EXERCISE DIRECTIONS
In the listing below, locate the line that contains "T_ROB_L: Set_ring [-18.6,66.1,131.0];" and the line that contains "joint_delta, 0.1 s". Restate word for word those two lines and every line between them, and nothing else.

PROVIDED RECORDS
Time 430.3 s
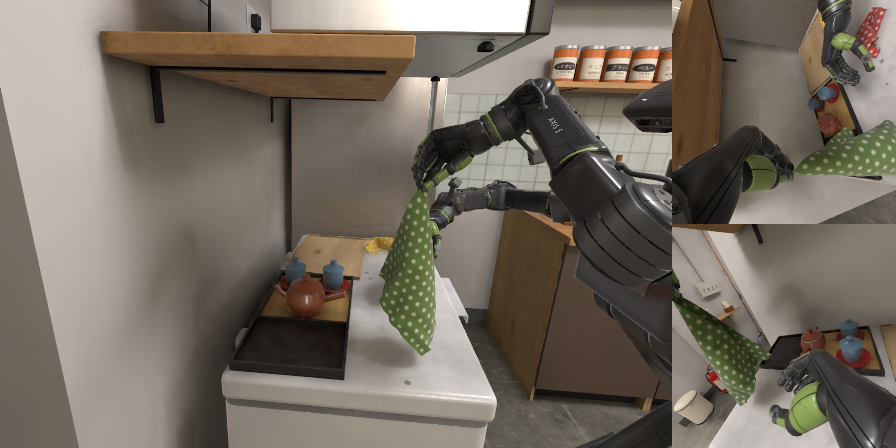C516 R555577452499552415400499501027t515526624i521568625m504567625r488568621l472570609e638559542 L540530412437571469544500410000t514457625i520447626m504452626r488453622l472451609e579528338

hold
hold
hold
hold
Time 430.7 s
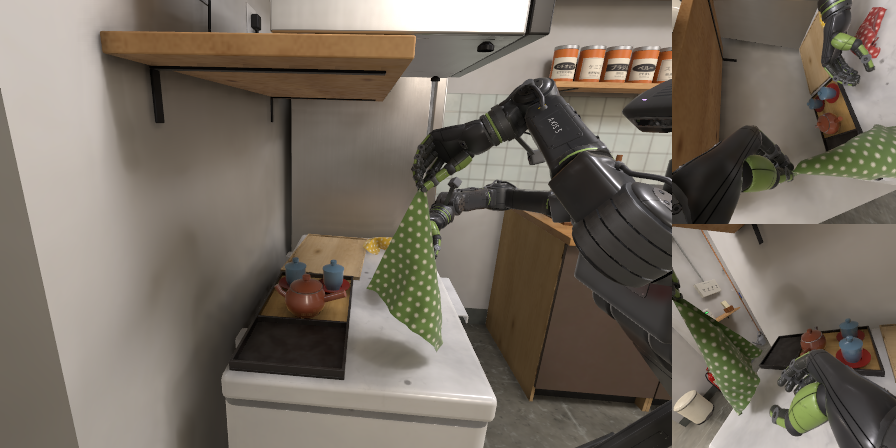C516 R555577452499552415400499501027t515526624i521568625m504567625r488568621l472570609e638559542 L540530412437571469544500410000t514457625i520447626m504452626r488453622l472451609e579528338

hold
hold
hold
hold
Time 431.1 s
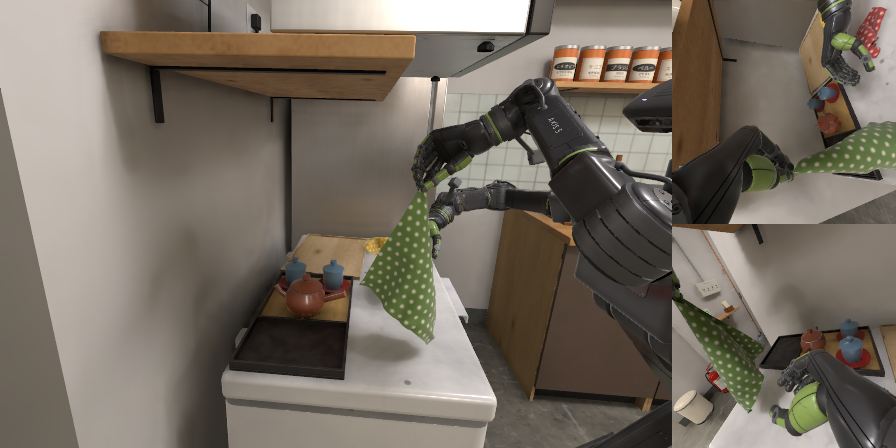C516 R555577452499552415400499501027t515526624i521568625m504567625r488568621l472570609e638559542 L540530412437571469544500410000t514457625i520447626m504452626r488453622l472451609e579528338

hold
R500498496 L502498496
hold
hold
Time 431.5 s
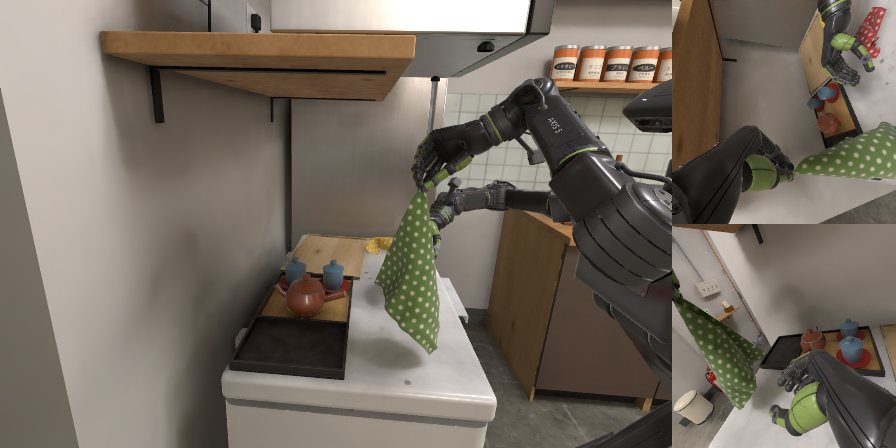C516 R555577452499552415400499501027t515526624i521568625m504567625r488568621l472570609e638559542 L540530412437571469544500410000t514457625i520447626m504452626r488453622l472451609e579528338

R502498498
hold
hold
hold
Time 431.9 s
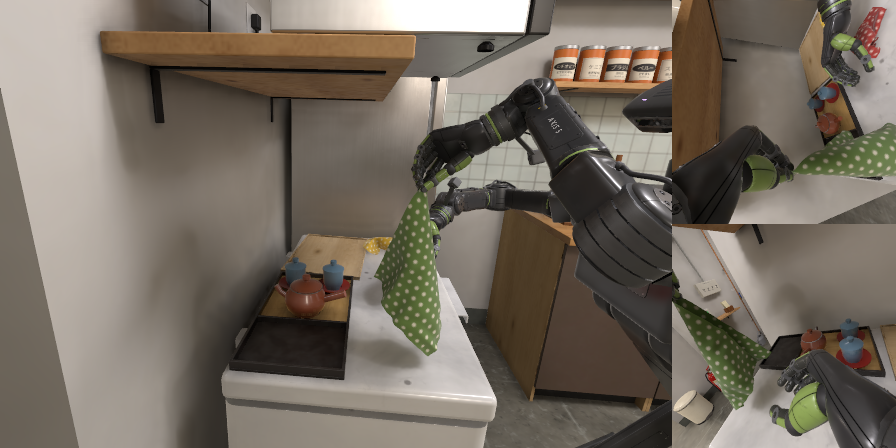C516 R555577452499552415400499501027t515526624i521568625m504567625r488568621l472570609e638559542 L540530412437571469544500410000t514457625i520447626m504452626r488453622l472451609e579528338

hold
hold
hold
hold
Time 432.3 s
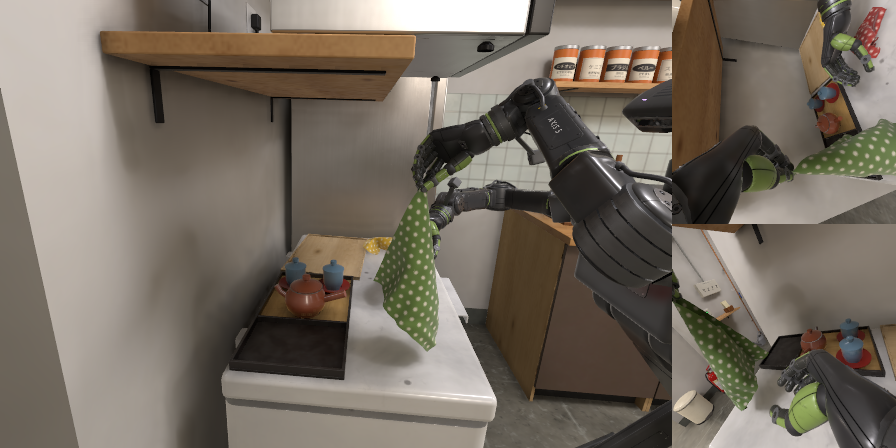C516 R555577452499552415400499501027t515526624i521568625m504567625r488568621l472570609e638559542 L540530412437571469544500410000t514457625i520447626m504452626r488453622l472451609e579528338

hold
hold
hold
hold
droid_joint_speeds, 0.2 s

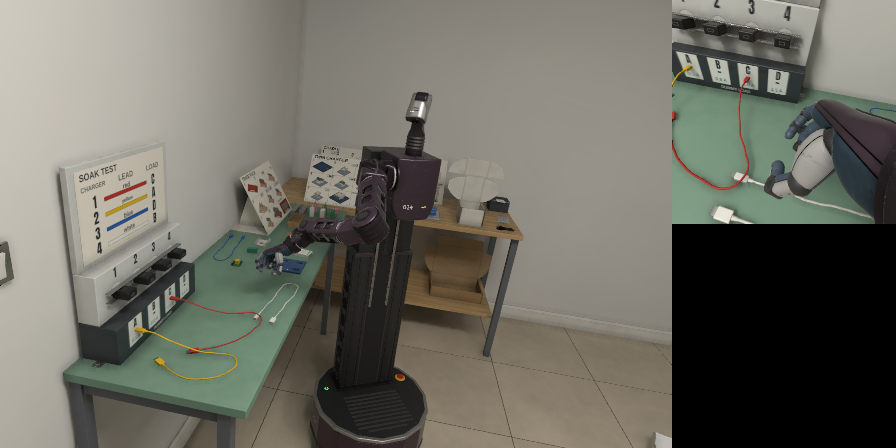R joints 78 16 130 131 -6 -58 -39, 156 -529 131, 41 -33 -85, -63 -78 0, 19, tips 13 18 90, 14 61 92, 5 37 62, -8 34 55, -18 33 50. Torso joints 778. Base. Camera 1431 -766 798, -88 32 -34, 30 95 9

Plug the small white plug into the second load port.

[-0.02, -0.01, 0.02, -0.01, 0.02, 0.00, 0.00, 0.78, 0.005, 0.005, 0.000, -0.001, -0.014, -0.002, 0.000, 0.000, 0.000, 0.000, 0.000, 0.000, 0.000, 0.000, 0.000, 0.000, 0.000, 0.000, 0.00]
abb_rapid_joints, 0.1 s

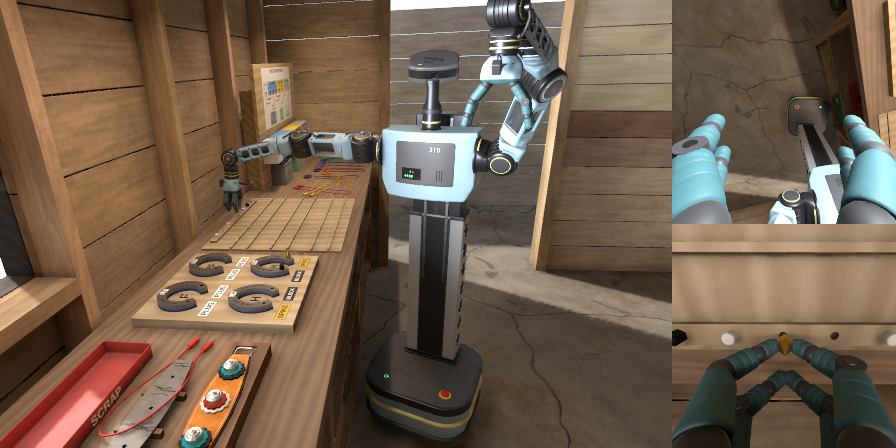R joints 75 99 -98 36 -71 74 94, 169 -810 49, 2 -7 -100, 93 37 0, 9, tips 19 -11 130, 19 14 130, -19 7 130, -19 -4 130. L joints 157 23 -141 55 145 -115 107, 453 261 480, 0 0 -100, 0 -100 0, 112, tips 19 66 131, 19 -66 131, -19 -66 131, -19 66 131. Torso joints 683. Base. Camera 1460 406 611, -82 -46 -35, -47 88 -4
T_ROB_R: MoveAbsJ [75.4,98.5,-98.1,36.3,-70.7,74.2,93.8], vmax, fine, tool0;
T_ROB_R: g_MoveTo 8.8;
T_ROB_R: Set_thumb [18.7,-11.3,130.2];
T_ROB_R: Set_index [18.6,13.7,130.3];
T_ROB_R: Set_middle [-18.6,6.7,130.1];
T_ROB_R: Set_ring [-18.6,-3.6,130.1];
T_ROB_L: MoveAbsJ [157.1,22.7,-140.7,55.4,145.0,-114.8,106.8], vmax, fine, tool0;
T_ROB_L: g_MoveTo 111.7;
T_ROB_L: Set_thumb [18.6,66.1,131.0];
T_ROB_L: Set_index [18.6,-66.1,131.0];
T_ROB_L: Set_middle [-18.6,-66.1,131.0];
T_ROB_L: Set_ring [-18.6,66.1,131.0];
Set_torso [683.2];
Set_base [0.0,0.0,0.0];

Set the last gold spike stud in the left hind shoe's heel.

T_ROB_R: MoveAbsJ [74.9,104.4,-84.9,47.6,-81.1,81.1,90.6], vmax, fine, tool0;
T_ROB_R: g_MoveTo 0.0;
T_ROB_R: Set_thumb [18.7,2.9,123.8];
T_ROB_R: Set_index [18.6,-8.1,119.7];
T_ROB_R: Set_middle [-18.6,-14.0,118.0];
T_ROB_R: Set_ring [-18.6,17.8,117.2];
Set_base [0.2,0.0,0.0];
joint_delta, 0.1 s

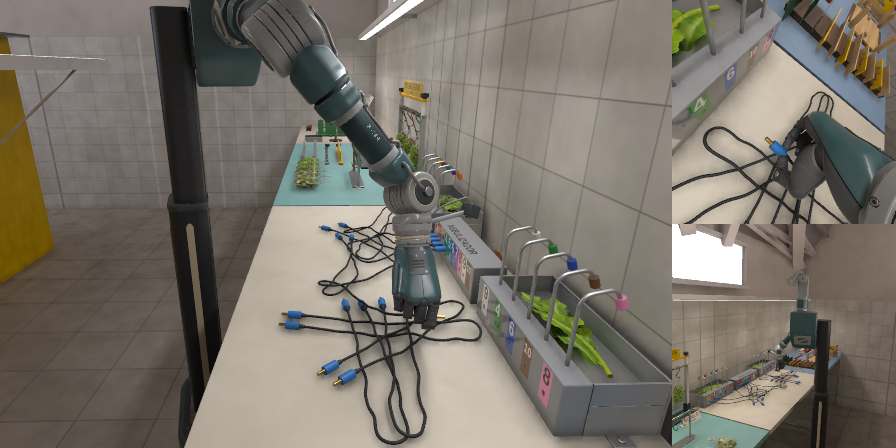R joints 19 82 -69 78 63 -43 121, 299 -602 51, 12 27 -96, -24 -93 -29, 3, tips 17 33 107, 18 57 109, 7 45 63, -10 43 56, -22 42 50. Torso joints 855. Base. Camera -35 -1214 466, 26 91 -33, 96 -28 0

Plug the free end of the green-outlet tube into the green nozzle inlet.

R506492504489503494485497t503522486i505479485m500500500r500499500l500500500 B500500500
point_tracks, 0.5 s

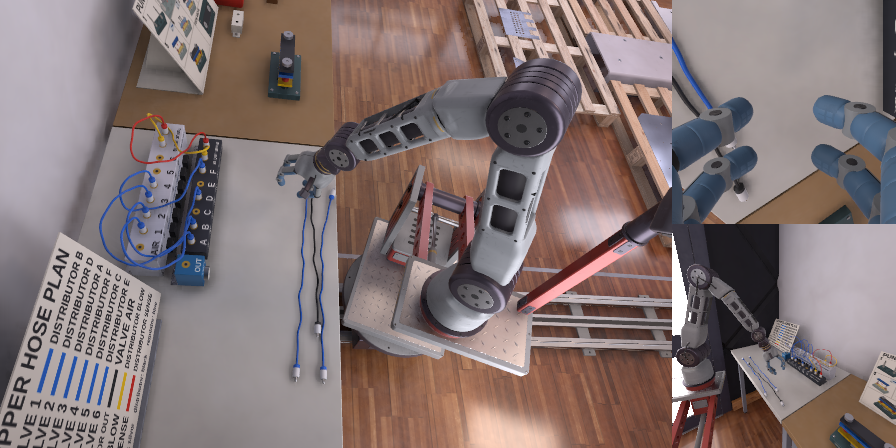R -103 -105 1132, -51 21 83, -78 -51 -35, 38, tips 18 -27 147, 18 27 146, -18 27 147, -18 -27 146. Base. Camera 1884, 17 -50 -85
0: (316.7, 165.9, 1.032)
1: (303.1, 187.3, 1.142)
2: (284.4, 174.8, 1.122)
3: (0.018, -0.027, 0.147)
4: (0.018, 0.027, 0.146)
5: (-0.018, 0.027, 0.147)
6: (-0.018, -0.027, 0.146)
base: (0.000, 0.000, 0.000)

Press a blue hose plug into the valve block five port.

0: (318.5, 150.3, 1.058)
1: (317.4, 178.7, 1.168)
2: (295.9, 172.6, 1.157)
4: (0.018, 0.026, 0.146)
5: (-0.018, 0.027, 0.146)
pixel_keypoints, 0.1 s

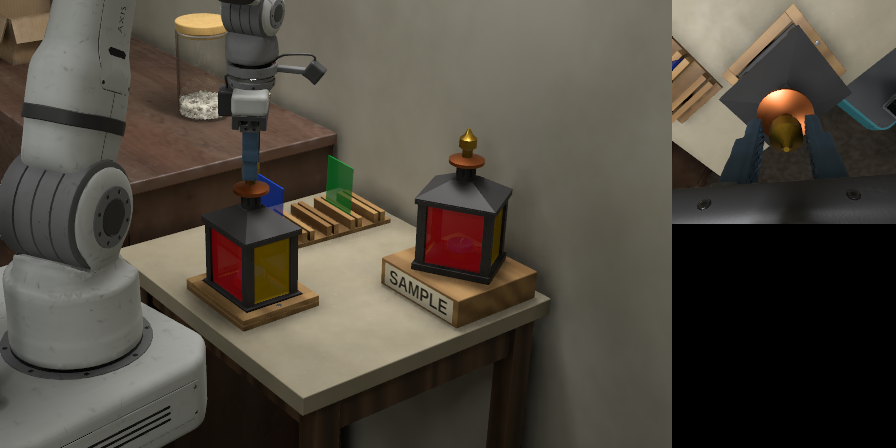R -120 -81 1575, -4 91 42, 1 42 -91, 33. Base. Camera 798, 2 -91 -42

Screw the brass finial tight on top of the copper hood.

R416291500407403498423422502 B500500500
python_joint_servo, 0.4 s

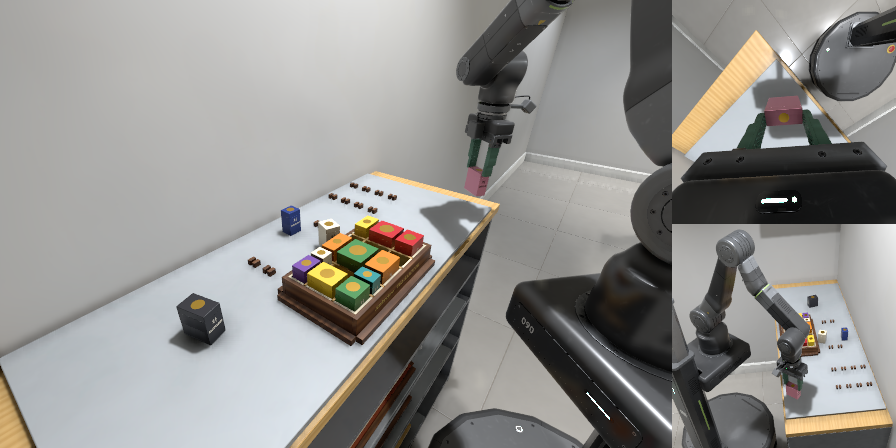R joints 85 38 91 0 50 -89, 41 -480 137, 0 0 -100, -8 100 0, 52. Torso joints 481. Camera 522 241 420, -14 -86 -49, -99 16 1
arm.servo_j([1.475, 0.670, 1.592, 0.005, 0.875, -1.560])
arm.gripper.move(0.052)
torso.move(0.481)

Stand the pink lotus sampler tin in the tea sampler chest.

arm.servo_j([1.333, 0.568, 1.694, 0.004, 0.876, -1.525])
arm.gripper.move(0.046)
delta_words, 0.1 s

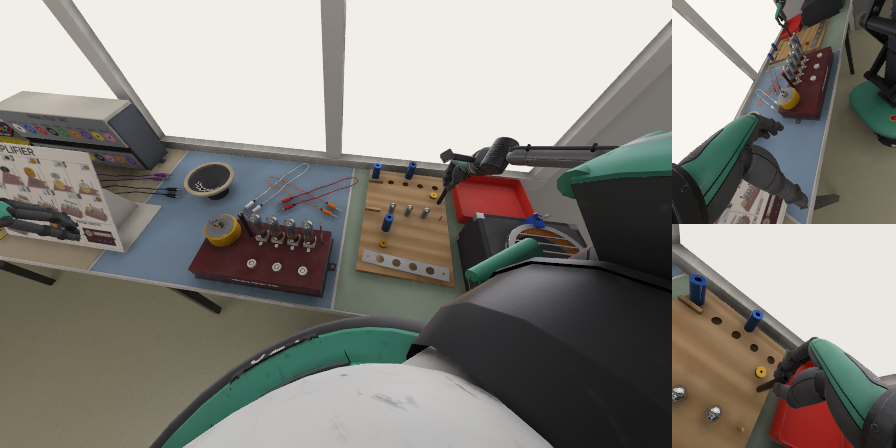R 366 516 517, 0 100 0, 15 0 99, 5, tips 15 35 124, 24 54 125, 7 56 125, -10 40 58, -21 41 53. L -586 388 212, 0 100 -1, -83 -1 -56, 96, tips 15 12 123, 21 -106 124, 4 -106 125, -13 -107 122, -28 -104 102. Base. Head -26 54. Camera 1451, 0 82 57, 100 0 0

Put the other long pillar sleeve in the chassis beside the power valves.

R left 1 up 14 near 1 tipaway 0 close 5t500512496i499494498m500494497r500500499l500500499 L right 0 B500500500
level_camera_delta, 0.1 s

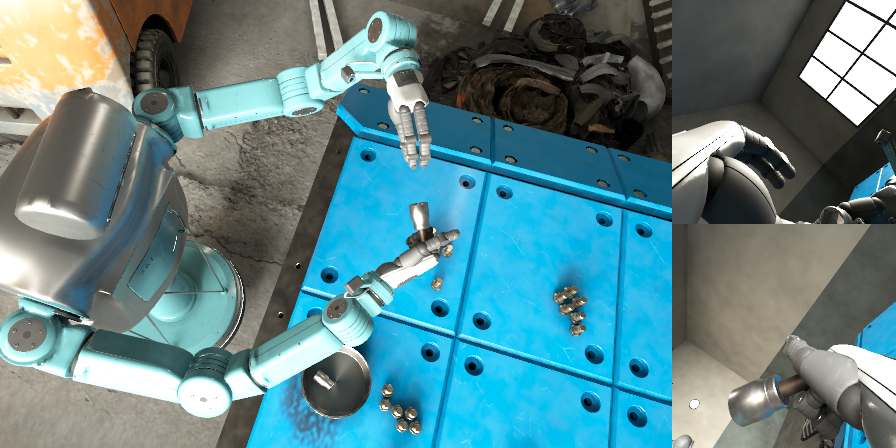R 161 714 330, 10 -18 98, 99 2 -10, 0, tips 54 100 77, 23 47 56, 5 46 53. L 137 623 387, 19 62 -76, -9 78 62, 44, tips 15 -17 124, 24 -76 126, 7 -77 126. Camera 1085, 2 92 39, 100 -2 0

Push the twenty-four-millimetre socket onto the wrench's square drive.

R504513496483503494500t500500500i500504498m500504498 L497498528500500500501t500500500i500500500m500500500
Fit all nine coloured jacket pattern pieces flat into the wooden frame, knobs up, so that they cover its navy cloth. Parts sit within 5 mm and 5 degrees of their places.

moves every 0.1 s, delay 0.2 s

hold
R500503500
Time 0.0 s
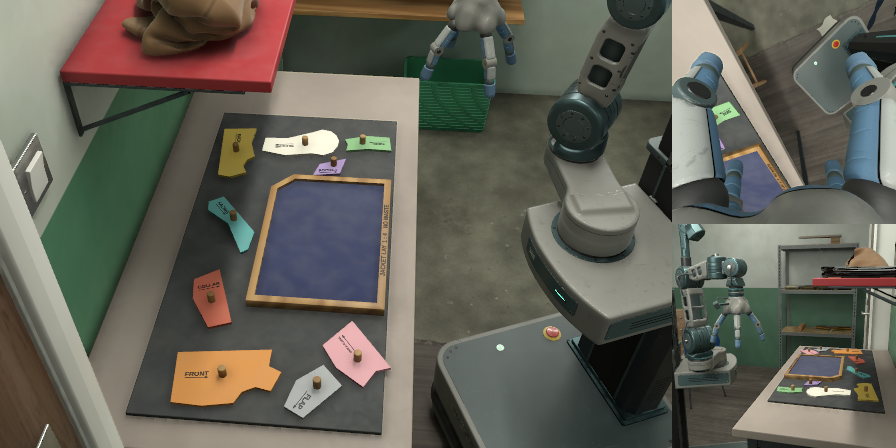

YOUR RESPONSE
T_ROB_L: Set_ring [-18.6,66.1,131.0];
Set_torso [683.2];
Set_base [0.0,0.0,0.0];

Set the last gold spike stud in the left hind shoe's heel.

T_ROB_R: MoveAbsJ [74.9,104.4,-84.9,47.6,-81.1,81.1,90.6], vmax, fine, tool0;
T_ROB_R: g_MoveTo 0.0;
T_ROB_R: Set_thumb [18.7,2.9,123.8];
T_ROB_R: Set_index [18.6,-8.1,119.7];
T_ROB_R: Set_middle [-18.6,-14.0,118.0];
T_ROB_R: Set_ring [-18.6,17.8,117.2];
Set_base [0.2,0.0,0.0];
joint_delta, 0.1 s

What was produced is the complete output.